Re: [PATCH v2 2/3] x86/mm: simplify calculation of max_pfn_mapped
From: Brendan Jackman
Date: Wed Jun 24 2026 - 08:37:00 EST
On Wed Jun 3, 2026 at 10:20 AM UTC, Brendan Jackman wrote:
> On Tue Jun 2, 2026 at 9:39 PM UTC, Dave Hansen wrote:
>> On 5/3/26 06:04, Brendan Jackman wrote:
>> ...
>>> Luckily, init_memory_mapping() avoids all these conditions. In that
>>> case, the return value is just paddr_end. And that value is already
>>> present, no need to depend on the confusing return value.
>>
>> It feels like we should say something about split_mem_range() here. All
>> of the guaranteed non-fiddly behavior originates in there, right?
>
> [pasting back the conditions from the commit message for context]

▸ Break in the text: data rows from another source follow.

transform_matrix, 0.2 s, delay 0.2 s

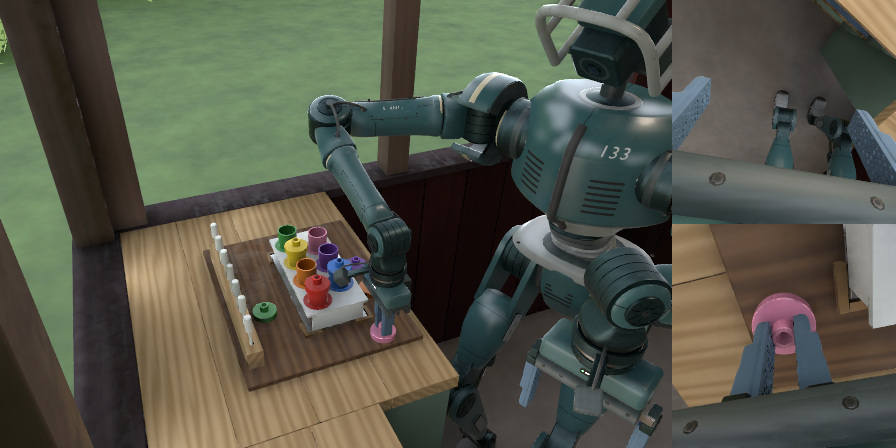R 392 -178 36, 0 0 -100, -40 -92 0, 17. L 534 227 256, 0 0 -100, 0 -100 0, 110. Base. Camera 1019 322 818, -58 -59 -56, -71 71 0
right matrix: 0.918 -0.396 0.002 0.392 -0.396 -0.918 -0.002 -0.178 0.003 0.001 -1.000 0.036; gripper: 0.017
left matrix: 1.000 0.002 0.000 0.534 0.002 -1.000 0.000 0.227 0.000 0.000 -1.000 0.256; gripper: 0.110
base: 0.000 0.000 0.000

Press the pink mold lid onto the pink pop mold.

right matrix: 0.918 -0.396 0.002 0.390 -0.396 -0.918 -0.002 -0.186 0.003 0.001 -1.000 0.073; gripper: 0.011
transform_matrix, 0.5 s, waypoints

>>> but only in these conditions:
>>>
>>> 1. There is a mismatch between the alignment of the requested range and
>>> the page sizes allowed by page_size_mask
>>>
>>> 2. The range ends in a region that is not mapped according to
>>> e820.
>>>
>>> 3. The range ends in a region that was already mapped (note this case is
>>> particularly fiddly because the return value depends on what level
>>> the existing mapping is at. This is probably a bug, see [0] for
>>> discussion).
>
> split_mem_range() is responsible for excluding point 1, since it returns
> the correct page_size_mask. The other two are actually down to the
> callers, right?
>
> So how about for point 1 I mention that in the commit message, then for
> points 2 and 3 maybe they should actually be code comments, i.e.
> documented as preconditions for calling init_memory_mapping()?
For posterity: I realised that treating point 2 as a separate case is
bogus here. I was looking at the e820__mapped_any() blocks in
phys_*_init() and noting that they don't update the local paddr_last.
But actualy, those blocks only run for paddr>=paddr_end, which can
already only happen in case 1 i.e. when the range is misaligned wrt
page_size_mask.
So I'm just gonna drop that bit.
This realisation is really reinforcing that removing this return value
is the right thing to do.
>>> diff --git a/arch/x86/mm/init.c b/arch/x86/mm/init.c
>>> index ae3e9e0820153..1a6a6fc700bb5 100644
>>> --- a/arch/x86/mm/init.c
>>> +++ b/arch/x86/mm/init.c
>>> @@ -544,10 +544,11 @@ void __ref init_memory_mapping(unsigned long start,
>>> memset(mr, 0, sizeof(mr));
>>> nr_range = split_mem_range(mr, 0, start, end);
>>>
>>> - for (i = 0; i < nr_range; i++)
>>> - paddr_last = kernel_physical_mapping_init(mr[i].start, mr[i].end,
>>> - mr[i].page_size_mask,
>>> - prot);
>>> + for (i = 0; i < nr_range; i++) {
>>> + kernel_physical_mapping_init(mr[i].start, mr[i].end,
>>> + mr[i].page_size_mask, prot);
>>> + paddr_last = mr[i].end;
>>> + }
>>
>> I guess this is actually:
>>
>> for (i = 0; i < nr_range; i++)
>> kernel_physical_mapping_init(...);
>>
>> paddr_last = mr[nr_range-1].end;
>>
>> Right? But what you have is probably just as compact.
>
> Oh, weird. My code might be just as compact but it's confusing, it
> should be written your way for sure.